Biography
This page uses content from the Louis Marks biography page on the English version of Wikipedia and is licensed under the GNU Free Documentation License. This list of authors can be seen in the page history. Rotten Tomatoes disclaims any and all warranties as to the accuracy or reliability of the content.
Louis Marks was born in 1928. He is an acclaimed BBC script writer and producer. He attended the University of Oxford and graduated with a DPhil. He made the surprising choice to become a writer. He began by contributing to The Adventures of Robin Hood in 1959 and continues write to work in television into the 2000s, an exceptional record in modern television.

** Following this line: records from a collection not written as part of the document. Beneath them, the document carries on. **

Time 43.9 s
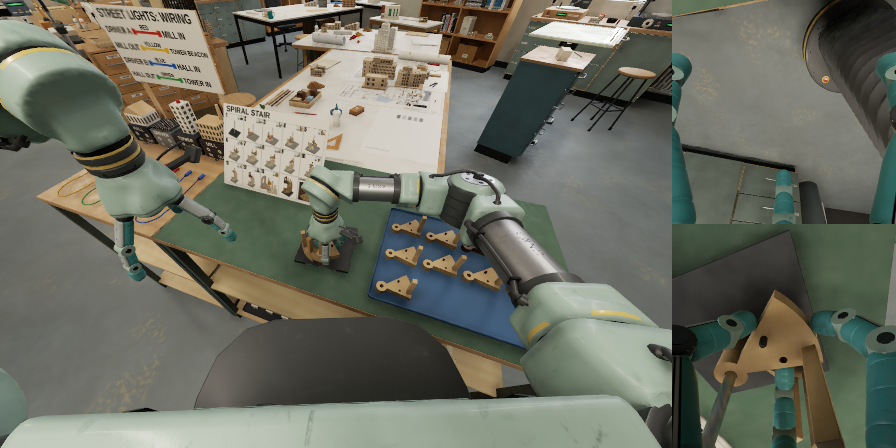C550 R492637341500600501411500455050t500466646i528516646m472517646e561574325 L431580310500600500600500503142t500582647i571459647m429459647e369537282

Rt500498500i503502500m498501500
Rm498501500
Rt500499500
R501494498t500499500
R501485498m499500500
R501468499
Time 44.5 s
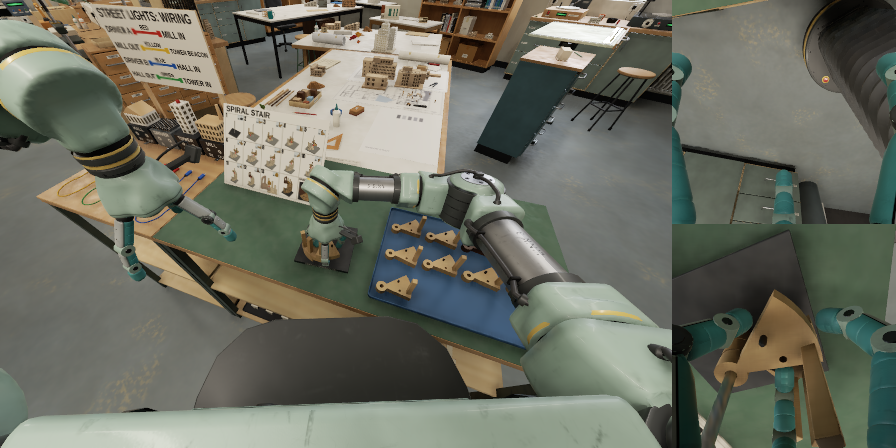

His early work was as a writer. His scripts included The Man Who Finally Died (1967) for the BBC, and Special Branch for Thames Television (1970). He also wrote for Danger Man with Patrick McGoohan, and for the Doomwatch science fiction series and for Doctor Who on four occasions. The first of these, Planet of Giants. opened the second season of the programme in 1964 and this makes Marks the longest-living writer who has contributed to the series, being one of just two survivors of the various writers of the First Doctor's era the programme. His second script Day of the Daleks in 1972 and as originally written, the serial revolved around the Ogrons instead of the Daleks. During the Tom Baker years he wrote the Jekyll and Hyde script for Planet of Evil; and then The Masque of Mandragora, which was perhaps his most unusual script for Doctor Who and drew on his academic background and studies in Renaissance Italy.
He also served as a script editor on programmes such as Bedtime Stories (1974); The Stone Tape (1972); and No Exit (1972).
Marks' producer credits include The Lost Boys (1978), Fearless Frank (1979), and the BBC's adaptation of George Eliot's Middlemarch (1994). He worked with Jack Clayton on Memento Mori in 1991, Harold Pinter on The Hothouse, 1987 and with Mike Leigh on Grown-ups, 1982.
His most recent critical success was his production of Daniel Deronda by George Eliot for the BBC in 2002.
He has worked with distinguished actors including Anthony Hopkins, Claire Bloom, John Gielgud, Nigel Hawthorne, Michael Gambon, Judi Dench and Ben Kingsley on the adaptation of another George Eliot work Silas Marner in 1986.